Zeyad, ein jemenitisches Kind, wird im Alter von sechs Jahren mit Hilfe einer Ärzteorganisation nach Deutschland geholt, um den vor drei Jahren gebrochenen linken Unterschenkel zu retten. Nach sechsmonatigem Krankenhausaufenthalt reist er zurück zu seinen bitterarmen Eltern und zwölf Geschwistern. Wenige Monate später wird der Junge erneut allein nach Deutschland geflogen. Bis zur geplanten Rückkehr, nach 18 Monaten Klinikaufenthalt, hat er etwa 30 Operationen über sich ergehen lassen.
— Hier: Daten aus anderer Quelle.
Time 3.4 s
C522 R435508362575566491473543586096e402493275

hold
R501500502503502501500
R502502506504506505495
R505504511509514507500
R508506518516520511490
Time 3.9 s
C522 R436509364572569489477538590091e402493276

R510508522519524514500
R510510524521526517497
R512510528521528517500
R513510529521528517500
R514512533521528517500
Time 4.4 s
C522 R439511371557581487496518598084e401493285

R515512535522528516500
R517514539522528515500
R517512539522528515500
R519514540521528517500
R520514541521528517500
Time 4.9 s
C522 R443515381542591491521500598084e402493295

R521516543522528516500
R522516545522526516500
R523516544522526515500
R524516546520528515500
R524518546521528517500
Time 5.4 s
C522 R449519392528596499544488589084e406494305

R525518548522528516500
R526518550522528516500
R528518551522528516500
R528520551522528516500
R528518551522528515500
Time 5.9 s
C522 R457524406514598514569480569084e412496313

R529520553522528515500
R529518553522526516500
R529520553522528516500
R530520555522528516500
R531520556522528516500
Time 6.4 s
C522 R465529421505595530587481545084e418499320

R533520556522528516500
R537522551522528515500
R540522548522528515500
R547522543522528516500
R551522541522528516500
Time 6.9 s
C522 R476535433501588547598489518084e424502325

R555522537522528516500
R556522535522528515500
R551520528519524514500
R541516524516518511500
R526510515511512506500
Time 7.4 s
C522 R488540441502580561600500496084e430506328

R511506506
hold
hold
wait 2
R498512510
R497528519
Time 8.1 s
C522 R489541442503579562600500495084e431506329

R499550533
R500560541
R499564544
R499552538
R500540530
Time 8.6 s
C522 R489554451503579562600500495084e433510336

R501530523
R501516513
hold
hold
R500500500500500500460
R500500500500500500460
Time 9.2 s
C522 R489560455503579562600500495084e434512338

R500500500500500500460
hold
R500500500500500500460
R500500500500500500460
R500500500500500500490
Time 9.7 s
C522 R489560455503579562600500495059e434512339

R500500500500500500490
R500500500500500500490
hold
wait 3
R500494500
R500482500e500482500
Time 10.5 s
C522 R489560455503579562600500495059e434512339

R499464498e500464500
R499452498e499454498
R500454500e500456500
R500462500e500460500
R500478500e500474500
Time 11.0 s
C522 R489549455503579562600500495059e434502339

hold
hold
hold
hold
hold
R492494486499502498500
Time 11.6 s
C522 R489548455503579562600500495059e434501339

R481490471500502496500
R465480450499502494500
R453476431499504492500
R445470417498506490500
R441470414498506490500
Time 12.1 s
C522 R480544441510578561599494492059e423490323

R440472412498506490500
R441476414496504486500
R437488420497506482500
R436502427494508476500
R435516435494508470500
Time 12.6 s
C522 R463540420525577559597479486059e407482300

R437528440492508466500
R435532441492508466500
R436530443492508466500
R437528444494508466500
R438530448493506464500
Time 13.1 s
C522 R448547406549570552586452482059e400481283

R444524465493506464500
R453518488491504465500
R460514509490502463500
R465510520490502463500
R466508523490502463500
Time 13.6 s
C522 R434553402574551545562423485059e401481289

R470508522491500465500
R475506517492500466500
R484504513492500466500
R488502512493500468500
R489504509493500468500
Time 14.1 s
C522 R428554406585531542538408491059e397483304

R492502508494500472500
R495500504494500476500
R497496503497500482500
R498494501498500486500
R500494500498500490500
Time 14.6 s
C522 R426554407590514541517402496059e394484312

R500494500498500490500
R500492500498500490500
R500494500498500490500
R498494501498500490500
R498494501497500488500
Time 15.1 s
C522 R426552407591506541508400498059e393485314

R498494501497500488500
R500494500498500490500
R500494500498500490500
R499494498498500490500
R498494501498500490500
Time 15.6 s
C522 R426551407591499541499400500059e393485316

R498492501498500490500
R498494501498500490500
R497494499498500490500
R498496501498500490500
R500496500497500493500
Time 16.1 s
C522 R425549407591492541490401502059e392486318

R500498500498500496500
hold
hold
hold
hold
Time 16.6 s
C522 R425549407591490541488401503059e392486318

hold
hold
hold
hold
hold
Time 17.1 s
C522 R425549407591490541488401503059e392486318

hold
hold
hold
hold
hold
Die Knochen seines Unterschenkels werden entfernt und durch Knochenfragmente, die man seinem Körper entnimmt, ersetzt. Ohne Sprachkenntnisse und ohne eine Bezugsperson kämpft er gegen viele Qualen um sein Überleben. Als er aus der Klinik entlassen wird, bittet man ein älteres Ehepaar, das Kind für fünf bis sechs Wochen bis zum Rückflug zu beherbergen. Zeyad hat sich zu einem sozial verwahrlosten Kind mit Hospitalismus-Symptomen entwickelt, seine Seele kennt nur noch Kampf. Ein Unfall nach 14 Tagen auf dem Hof der Pflegeeltern und daraus folgende Komplikationen mit zehn weiteren Operationen verzögern die Rückführung ins Heimatland mehr und mehr.

Sozial verwahrlostes Kind mit Hospitalismus-Symptomen

Nach zwei Jahren bei den Pflegeeltern hat sich eine große beiderseitige Zuneigung entwickelt. Mit Empathie und Fachwissen aus Bergen von Büchern haben die Pflegeeltern einen Schutz um die verletzte Seele aufbauen können. Zeyad hat nur noch den Wunsch, in Deutschland, in der Familie, bleiben zu dürfen. Es beginnt ein Streit mit der Ärzteorganisation, die verpflichtet ist, das Kind zurückzuführen. Der Kampf weitet sich aus und landet sogar vor Gericht, wo endlich ein Richter zum Wohl des Jungen entscheidet, der inzwischen die Schule besucht und die deutsche Sprache perfekt beherrscht, während er sich konsequent weigert, auch nur ein Wort Arabisch zu sprechen. Vor der Erteilung des Sorgerechtes wollen die Eltern, die über all die Jahre nichts von sich haben hören lassen, ihn noch einmal sehen. Sie werden eingeladen. Zeyad ist voller Abneigung und Panik, für ihn ist der Besuch sehr anstrengend. Wenige Wochen nach Abreise der Eltern und Erteilung des Sorgerechts an die Pflegeeltern bricht sich Zeyad erneut den fragilen Unterschenkel und beschließt mit Unterstützung eines Professors, der kurz zuvor erstmals konsultiert wurde: „Das Ding muss ab!“ Nach all den Operationen für den Erhalt des Beines bewältigt Zeyad nun mit der gleichen unendlichen Willenskraft die Amputation. Wenige Monate später springt und klettert ein glückliches Kind mit perfekt sitzender Prothese über Tische und Bänke. Mit derselben Vehemenz erkämpft der Junge sich einen neuen Namen: Fortan will er Max genannt werden. Drei Jahre nach der Übernahme des Sorgerechts erhält er den deutschen Pass und kann als Maximilian glücklich in seine Zukunft wirbeln.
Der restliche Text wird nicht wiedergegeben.